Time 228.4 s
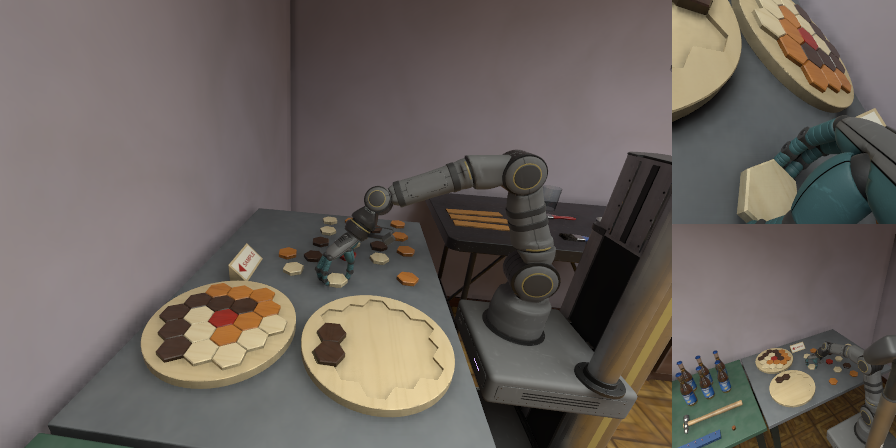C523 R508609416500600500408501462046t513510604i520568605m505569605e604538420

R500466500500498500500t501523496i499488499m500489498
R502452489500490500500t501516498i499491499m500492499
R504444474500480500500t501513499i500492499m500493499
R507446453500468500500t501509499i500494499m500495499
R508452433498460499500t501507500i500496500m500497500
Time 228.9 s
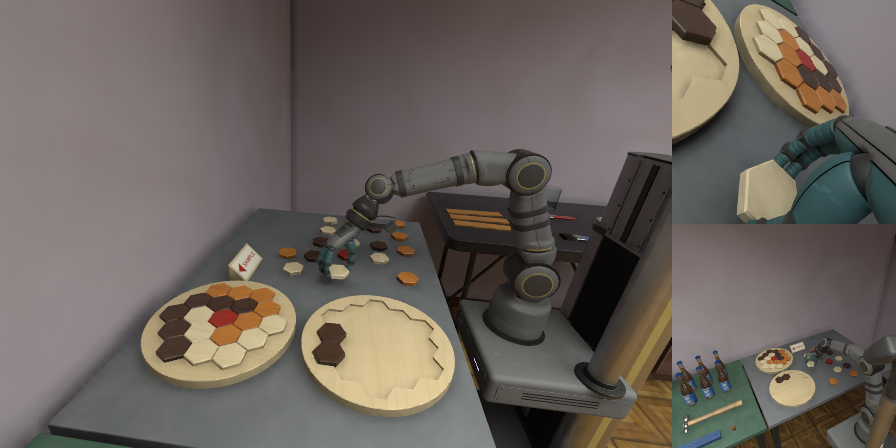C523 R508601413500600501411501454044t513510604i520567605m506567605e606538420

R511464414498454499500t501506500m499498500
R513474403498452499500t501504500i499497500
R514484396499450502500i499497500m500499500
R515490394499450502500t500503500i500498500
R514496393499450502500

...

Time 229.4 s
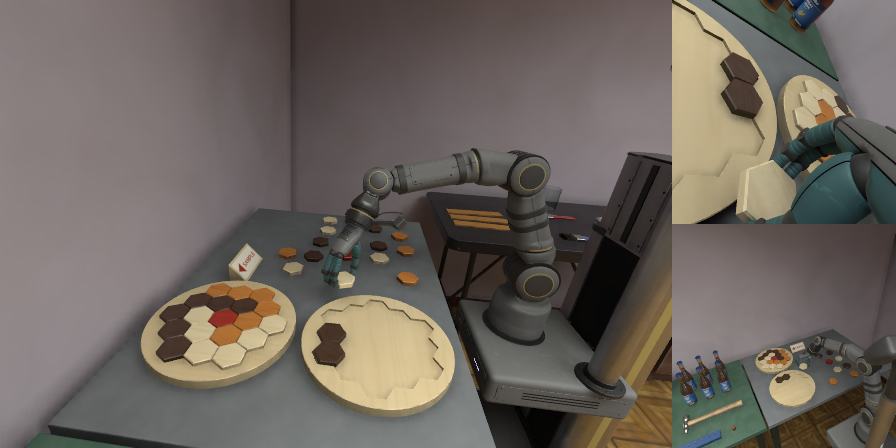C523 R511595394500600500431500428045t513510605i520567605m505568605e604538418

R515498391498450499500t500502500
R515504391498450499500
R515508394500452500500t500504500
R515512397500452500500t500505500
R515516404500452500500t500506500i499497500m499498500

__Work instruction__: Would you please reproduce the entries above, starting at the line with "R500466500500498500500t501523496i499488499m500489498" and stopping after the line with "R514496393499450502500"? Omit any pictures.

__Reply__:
R500466500500498500500t501523496i499488499m500489498
R502452489500490500500t501516498i499491499m500492499
R504444474500480500500t501513499i500492499m500493499
R507446453500468500500t501509499i500494499m500495499
R508452433498460499500t501507500i500496500m500497500
Time 228.9 s
C523 R508601413500600501411501454044t513510604i520567605m506567605e606538420

R511464414498454499500t501506500m499498500
R513474403498452499500t501504500i499497500
R514484396499450502500i499497500m500499500
R515490394499450502500t500503500i500498500
R514496393499450502500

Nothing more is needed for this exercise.